Key Hurdle In Crypto Bill Negotiations
Despite concerns that talks may be stalling, reporting from Crypto In America suggests discussions are continuing behind the scenes. Eleanor Terrett cited a banking industry source with direct knowledge of the negotiations who pushed back on the idea that the process is unraveling.
According to that source, both sides are still actively reviewing and contributing to draft legislative language and were never strictly bound to the March 1 timeline. “Overindexing on March 1 is a mistake,” the source said.
Still, tensions remain. Another banking source acknowledged that while there is broad agreement in principle that stablecoin balances should not earn interest, disagreements persist over how that principle should be implemented.
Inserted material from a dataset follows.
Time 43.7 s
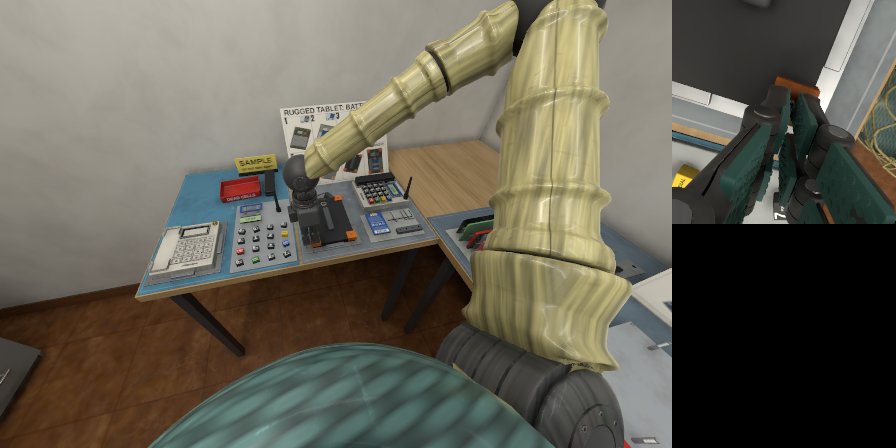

According to this source, crypto companies are attempting to structure alternative mechanisms — such as membership programs, rewards systems, or staking arrangements — that could effectively replicate annual percentage yields (APY) on stablecoin holdings. The source said:
There’s agreement in-principle that stablecoin balances shouldn’t earn interest, but crypto firms are still trying to backdoor APY on balances through membership programs, rewards, and staking. I think that’s what’s holding up the deal right now.
Bank representatives are reportedly pushing for any lending or staking activity to be clearly defined as “active,” “bona fide,” and “time-locked,” meaning returns must be tied strictly to genuine investment performance rather than resembling passive interest.
Senate Banking Eyes March Markup
On Capitol Hill, attention is turning to procedural milestones. The Senate Banking Committee is reportedly considering potential markup dates in mid-to-late March.
Such a timeline would give negotiators several additional weeks to address unresolved matters, including decentralized finance (DeFi) provisions and ethics-related concerns, before the bill advances to a possible vote.
Amanda Tuminelli, executive director of the DeFi Education Fund, said DeFi discussions have recently taken a backseat to the yield dispute but described the broader process as progressing. She further noted:
I think overall things are moving, and it feels like issues are being closed out, but DeFi has taken a backseat to the yield conversation. We’re waiting for Senate Banking to announce the next markup date and updated text, so I think everyone is anxiously awaiting to see what the next draft looks like.
For now, the path forward hinges on resolving the stablecoin yield dispute and finalizing legislative language that can satisfy enough stakeholders to move ahead.